May 27, 2008 - Volume 3, #51

Good Morning:
Memorial Day weekend marks the beginning of summer for us. Lest we forget, we are also remembering all of the brave military folks that paid the ultimate price for freedom. I'd say just the US troops, since that's where I hang my hat - but in today's global world - it's not just the US military that contributes to keep the world a safer place. I hope you all had a few kind thoughts for the soldiers that have fought against tyranny and anarchy since the beginning of time.

The pool in our neighborhood opens up on Memorial Day weekend. So my family and it seems everyone else in our neighborhood decides to spend some time at the pool. The kids just love it, although the idea of jumping into 70 degree water is up there with a root canal without novacaine for me.

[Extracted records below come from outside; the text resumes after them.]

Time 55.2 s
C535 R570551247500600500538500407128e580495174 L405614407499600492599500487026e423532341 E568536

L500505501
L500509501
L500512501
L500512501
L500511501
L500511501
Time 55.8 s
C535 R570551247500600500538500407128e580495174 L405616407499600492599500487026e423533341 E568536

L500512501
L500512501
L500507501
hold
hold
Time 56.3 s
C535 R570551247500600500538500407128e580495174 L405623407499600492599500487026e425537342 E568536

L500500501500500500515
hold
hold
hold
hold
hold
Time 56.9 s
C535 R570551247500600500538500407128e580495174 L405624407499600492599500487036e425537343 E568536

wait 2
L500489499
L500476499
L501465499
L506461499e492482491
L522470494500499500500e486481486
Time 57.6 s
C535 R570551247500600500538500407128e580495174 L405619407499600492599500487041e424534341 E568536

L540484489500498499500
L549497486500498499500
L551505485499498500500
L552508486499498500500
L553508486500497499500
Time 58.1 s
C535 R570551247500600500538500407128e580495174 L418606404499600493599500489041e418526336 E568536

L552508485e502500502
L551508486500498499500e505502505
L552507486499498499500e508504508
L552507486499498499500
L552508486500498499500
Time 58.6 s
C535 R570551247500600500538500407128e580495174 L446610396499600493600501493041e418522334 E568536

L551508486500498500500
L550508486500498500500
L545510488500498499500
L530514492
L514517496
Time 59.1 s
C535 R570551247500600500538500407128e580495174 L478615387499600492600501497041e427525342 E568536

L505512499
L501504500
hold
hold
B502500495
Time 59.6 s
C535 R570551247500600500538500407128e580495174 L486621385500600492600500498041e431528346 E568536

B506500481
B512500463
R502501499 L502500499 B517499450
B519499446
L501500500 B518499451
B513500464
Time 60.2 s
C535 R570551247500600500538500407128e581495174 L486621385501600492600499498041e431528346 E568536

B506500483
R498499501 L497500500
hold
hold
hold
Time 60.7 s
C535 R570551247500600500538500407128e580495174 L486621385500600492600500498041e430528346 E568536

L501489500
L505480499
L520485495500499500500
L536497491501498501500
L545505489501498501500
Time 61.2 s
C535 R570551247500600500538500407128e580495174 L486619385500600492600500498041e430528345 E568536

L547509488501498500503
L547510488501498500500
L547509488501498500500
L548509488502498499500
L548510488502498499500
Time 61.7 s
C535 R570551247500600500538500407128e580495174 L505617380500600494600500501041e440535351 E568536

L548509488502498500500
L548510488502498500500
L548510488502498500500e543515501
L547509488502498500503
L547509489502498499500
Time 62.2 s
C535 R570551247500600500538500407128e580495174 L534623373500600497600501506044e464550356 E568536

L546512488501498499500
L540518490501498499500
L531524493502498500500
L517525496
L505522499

So I smile a lot, lather up my ample nose with sunscreen, and roam the side of the pool with my ever-present yellow noodle. Yes, those are noodles shown in the picture to your left.

Aren't there lifeguards at our pool? Why do I never let my kids (at least the little ones) out of my sight when they are in the water? Wouldn't it be easier and more relaxing to just sit on a lounge chair, sip a cold brew, and kibbutz with my neighborhood friends?

Of course it would, but it would also be the wrong thing to do. The Boss grew up as a lifeguard at her local pool, and she would tell me stories. Bad stories about what can happen when you don't pay attention. So I pay attention. I'm not willing to take a risk with the lives of my children or any of the other children at the pool. 

It's really about the lifeguards. These are 16 or 17 year old kids that are working on their tan. I'm sure they are good swimmers, and most are even diligent kids. But with 100 kids in the pool at any given time, would they see mine if there was a problem? They haven't in the past, so I'm not willing to take the chance that they will in the future. By the second time you pull your flailing kid over to the side of the pool, you get it. The lifeguards are for the other kids, not yours.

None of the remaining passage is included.